A jovem não mudara nada desde a primeira vez em que a viram, estacionando no posto de gasolina e ouvindo Rolling Stones no último volume. Seus shorts jeans desfiados, a blusa rasgada deixando à mostra tatuagens e o sutiã de cor berrante, os cabelos cor-de-rosa e a maneira de segurar o cigarro faziam da recém-chegada uma figura deslocada na simplicidade romântica da cidade. Se de longe ela parecia problema, de perto era uma bomba-relógio com os segundos contados.

Vitória descansou a xícara no pires e riu, atraindo a atenção do resto do grupo. O semblante da jovem se abrandou, e Adriana percebeu a semelhança entre a velha senhora e a garota, o mesmo brilho perigoso nos olhos, o mesmo sorriso insolente.

— Felipa, meu amor! — Vitória sorriu. — Pensei que havia se esquecido da sua velha avó. Por onde andou?

— Por aí, vovó — respondeu ela com um sorriso oblíquo, o cigarro preso entre o indicador e o dedo médio. — Qual é a boa?

Teodora sorveu um gole de café lentamente, suas narinas dilatadas. Ignorando Felipa, ela trincou a mandíbula, servindo-se de mais café. Adriana observou a dinâmica das duas com as sobrancelhas franzidas. Nenhuma foto de Felipa no escritório de Teodora. Nenhuma menção a ela, a investigadora pensou, lembrando-se da alegria de Teodora entre os filhos na fotografia que descansava em sua mesa.

— Somos os investigadores do caso Érica Baldini. — Luís se levantou, estendendo a mão à Felipa com aquela expressão de policial que nunca falhava em transmitir profissionalismo. — Luís Machado.

Felipa Albuquerque observou a mão estendida dele, subindo por seu braço, seu pescoço e parando nos olhos castanhos de Luís. Um sorriso insolente iluminou o rosto travesso dela, e Adriana engoliu em seco. Aí vem. Felipa não tomou a mão de Luís, limitando-se a sorrir e tragar seu cigarro com malícia.

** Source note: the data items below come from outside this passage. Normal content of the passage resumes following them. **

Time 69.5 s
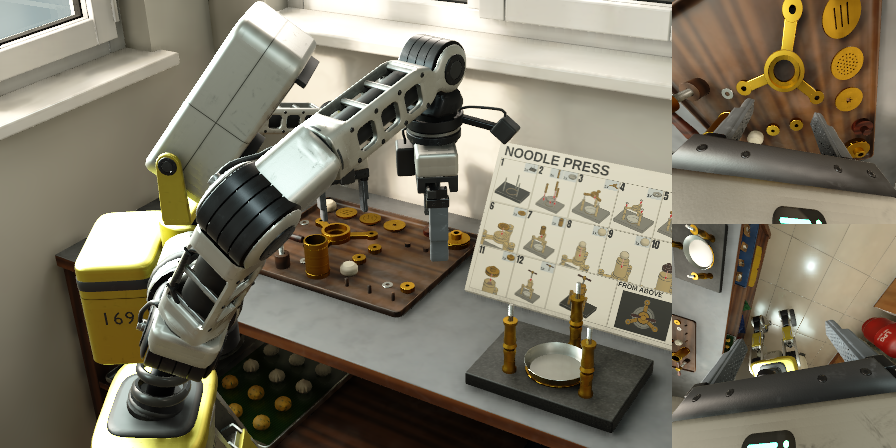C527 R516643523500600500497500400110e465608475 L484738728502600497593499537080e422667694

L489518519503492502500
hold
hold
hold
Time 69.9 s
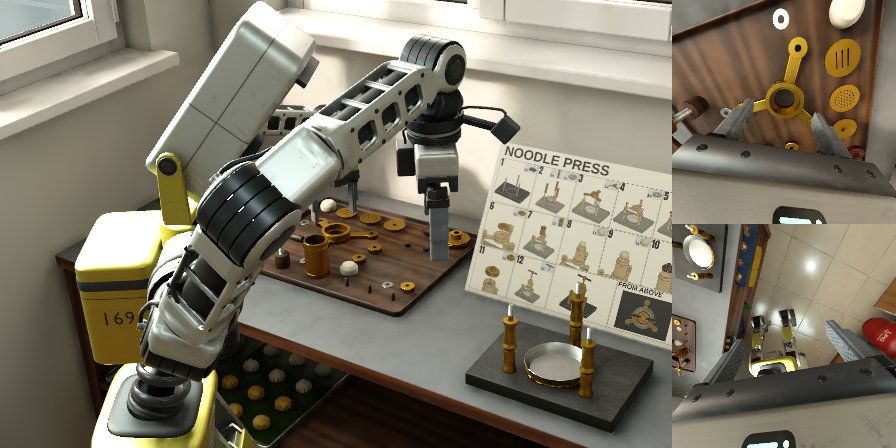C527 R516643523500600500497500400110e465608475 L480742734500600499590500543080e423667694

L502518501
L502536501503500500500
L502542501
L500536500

— E o senhor gostaria de me revistar?

— Não, eu...

Luís se calou, a ponta de suas orelhas pegando fogo. Adriana escondeu o sorriso dentro da xícara. Vitória riu, mas Teodora descansou a xícara no pires com um estrondo. Seus olhos se viraram para Felipa como se quisesse desintegrá-la, fazê-la sumir.

— Felipa, por favor — repreendeu ela, recebendo da jovem um olhar entediado. Voltando-se para os dois, Teodora continuou: — Sinto muito por isso. Por favor, desconsiderem a falta de educação de minha filha.

A jovem largou-se na última cadeira vazia, rindo e assoprando a fumaça para o ar. Os olhos de Adriana lacrimejaram, mas ela foi rápida em disfarçar, baixando a cabeça para o bolinho intocado no prato. Vitória riu para Luís, que mirava a própria xícara ainda sem graça, com as bochechas mal barbeadas coradas.

— A filha do meio é sempre a desgraça da família. — Felipa riu, dando de ombros. — Nem tão velha pra ser a primogênita, nem tão nova pra ser a caçula. É o limbo da existência.

Não querendo deixar outro silêncio se alongar e vendo que Luís ainda mirava a própria xícara, Adriana cruzou as mãos. Avaliando Felipa e escolhendo as palavras com cuidado, perguntou:

— Conhecia Érica?

— É, acho que sim. — Felipa tragou outra vez. — Ela tava sempre por aí, fazendo perguntas.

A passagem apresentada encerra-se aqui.